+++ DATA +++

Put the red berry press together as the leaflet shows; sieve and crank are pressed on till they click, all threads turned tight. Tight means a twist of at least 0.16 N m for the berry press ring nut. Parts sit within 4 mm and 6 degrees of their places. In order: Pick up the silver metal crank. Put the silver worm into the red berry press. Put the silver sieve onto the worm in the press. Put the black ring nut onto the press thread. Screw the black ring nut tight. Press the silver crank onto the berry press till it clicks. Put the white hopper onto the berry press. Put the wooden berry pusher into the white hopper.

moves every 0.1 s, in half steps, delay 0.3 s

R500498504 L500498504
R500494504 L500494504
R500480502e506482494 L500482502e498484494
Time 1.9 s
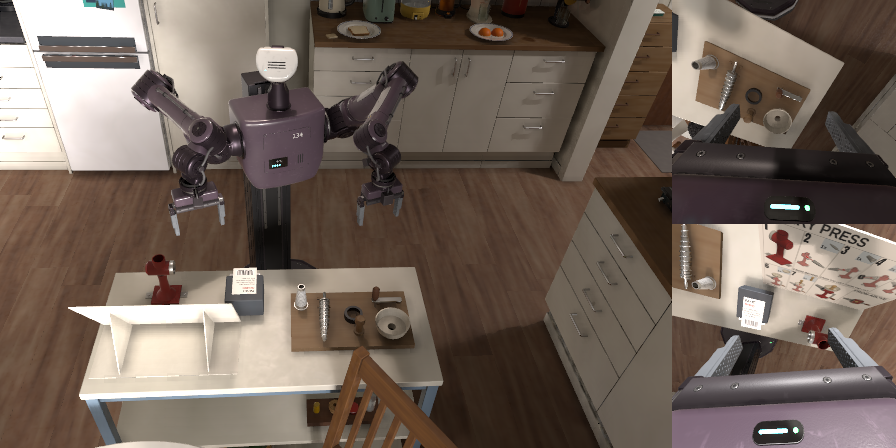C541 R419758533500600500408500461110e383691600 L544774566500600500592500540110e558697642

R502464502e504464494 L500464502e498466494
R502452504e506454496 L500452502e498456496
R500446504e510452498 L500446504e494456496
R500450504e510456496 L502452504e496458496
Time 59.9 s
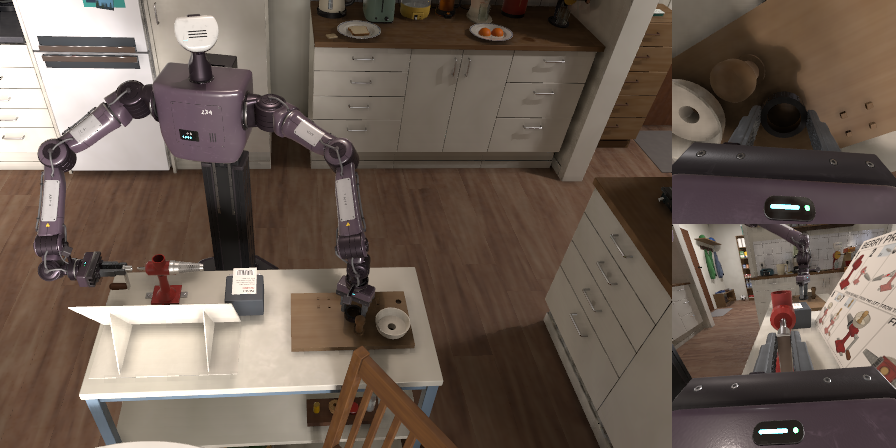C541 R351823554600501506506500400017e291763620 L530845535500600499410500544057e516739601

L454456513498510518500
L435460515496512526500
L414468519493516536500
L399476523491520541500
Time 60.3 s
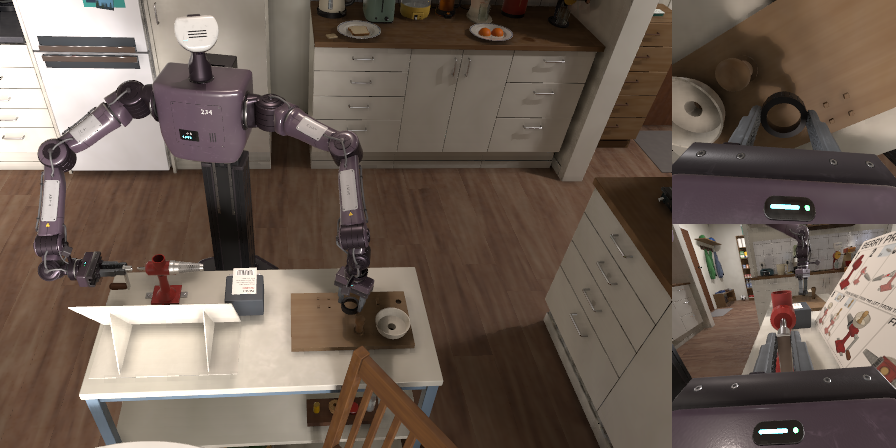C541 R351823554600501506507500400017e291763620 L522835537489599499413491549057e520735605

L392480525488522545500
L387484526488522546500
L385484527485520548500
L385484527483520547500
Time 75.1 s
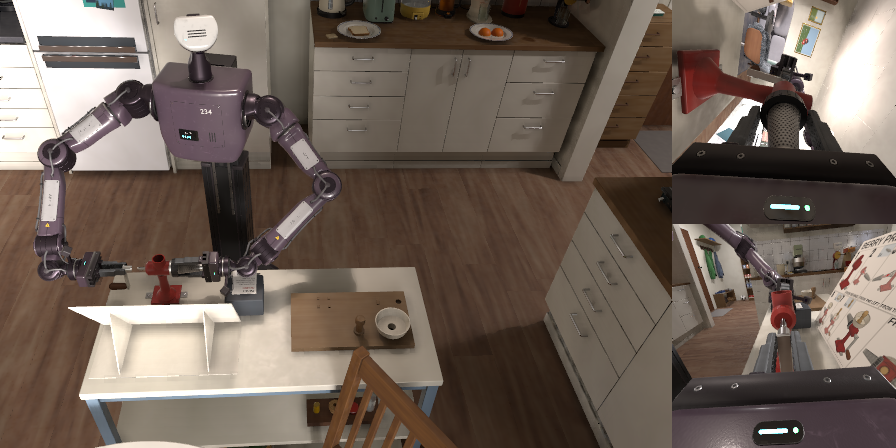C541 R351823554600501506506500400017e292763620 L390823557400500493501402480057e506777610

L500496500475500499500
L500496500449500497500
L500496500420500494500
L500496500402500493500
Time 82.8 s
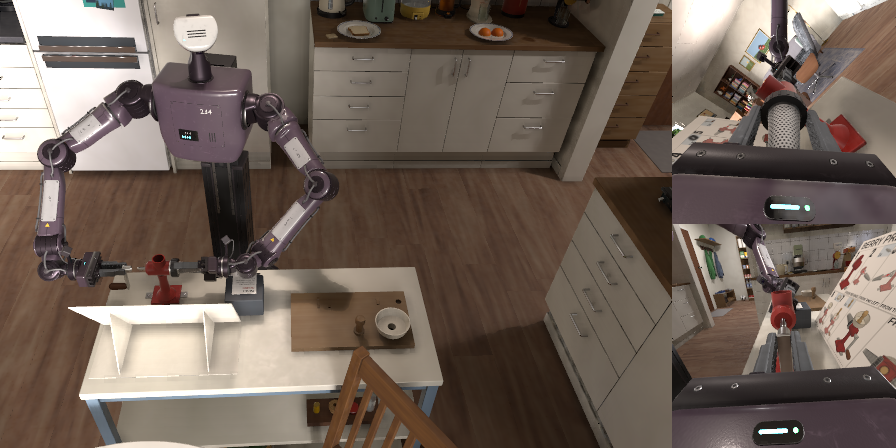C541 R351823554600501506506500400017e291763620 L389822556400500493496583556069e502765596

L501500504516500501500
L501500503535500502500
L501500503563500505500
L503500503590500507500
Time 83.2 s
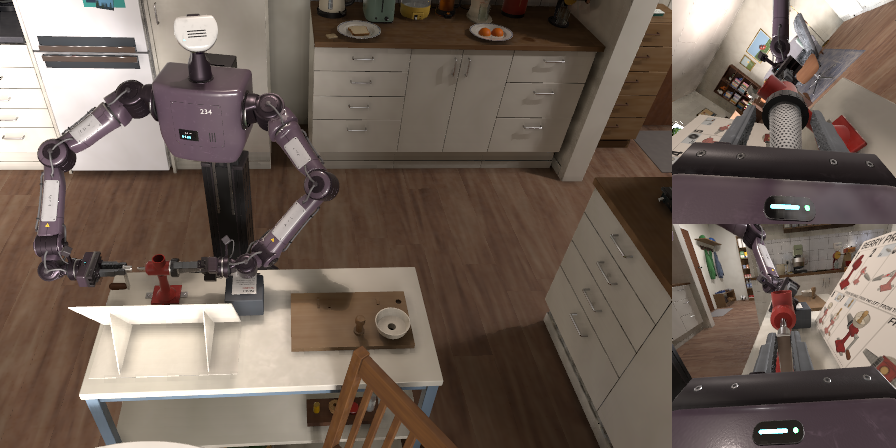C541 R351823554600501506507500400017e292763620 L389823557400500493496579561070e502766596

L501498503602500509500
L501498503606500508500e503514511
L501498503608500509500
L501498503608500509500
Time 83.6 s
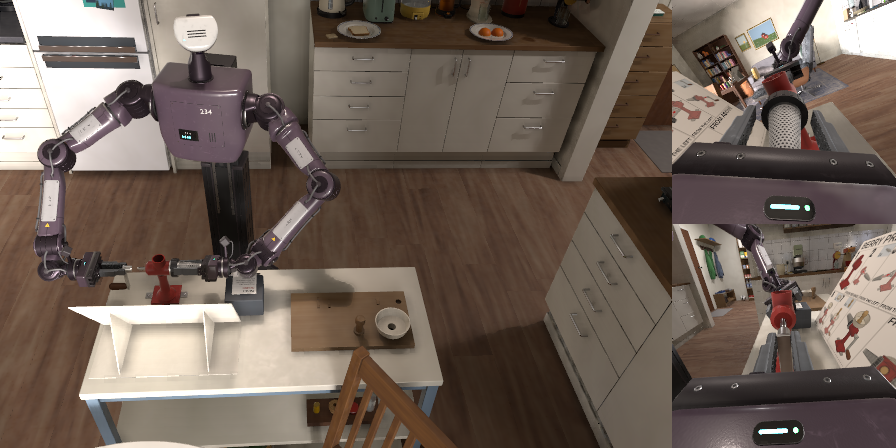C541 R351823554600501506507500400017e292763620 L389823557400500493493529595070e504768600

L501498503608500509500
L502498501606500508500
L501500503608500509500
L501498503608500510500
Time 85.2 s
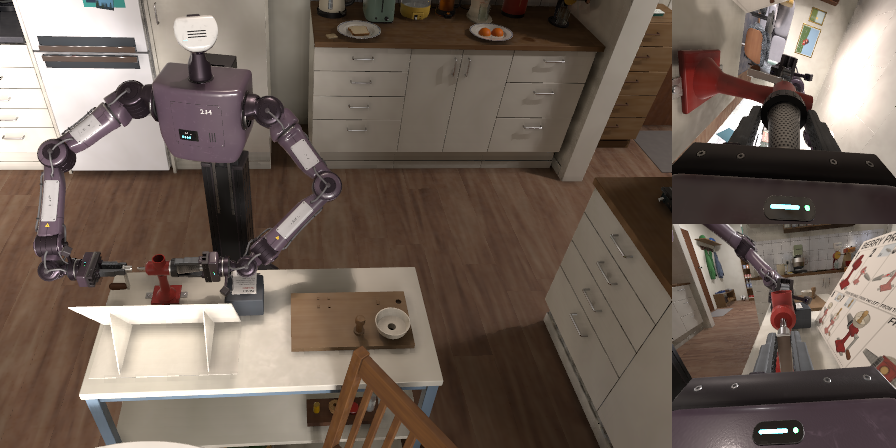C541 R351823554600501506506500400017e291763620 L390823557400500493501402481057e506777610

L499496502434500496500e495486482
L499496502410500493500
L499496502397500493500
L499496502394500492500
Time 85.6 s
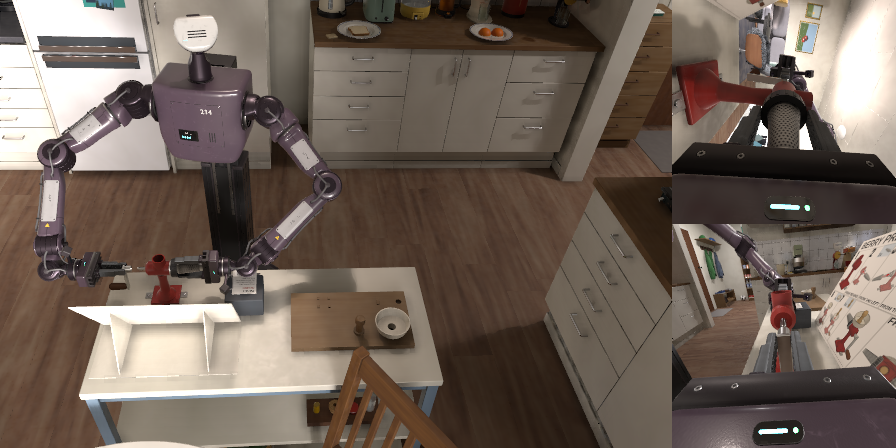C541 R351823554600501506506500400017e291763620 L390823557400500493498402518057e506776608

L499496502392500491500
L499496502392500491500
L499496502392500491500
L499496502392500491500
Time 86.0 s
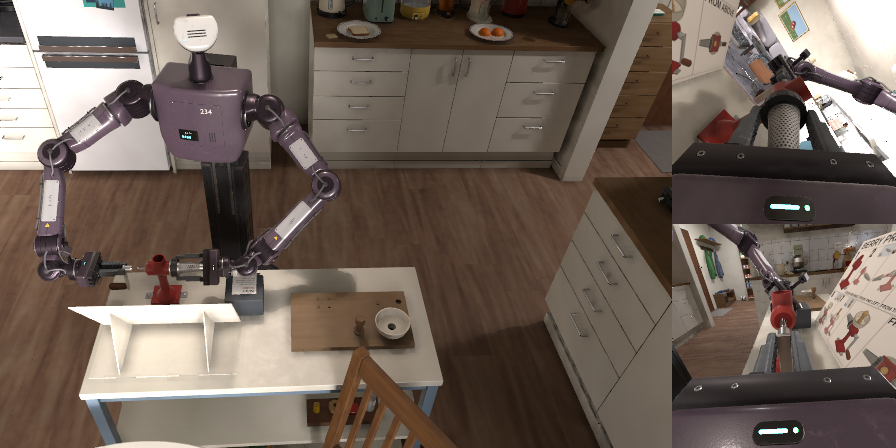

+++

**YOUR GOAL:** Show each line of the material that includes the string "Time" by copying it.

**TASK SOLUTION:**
Time 1.9 s
Time 59.9 s
Time 60.3 s
Time 75.1 s
Time 82.8 s
Time 83.2 s
Time 83.6 s
Time 85.2 s
Time 85.6 s
Time 86.0 s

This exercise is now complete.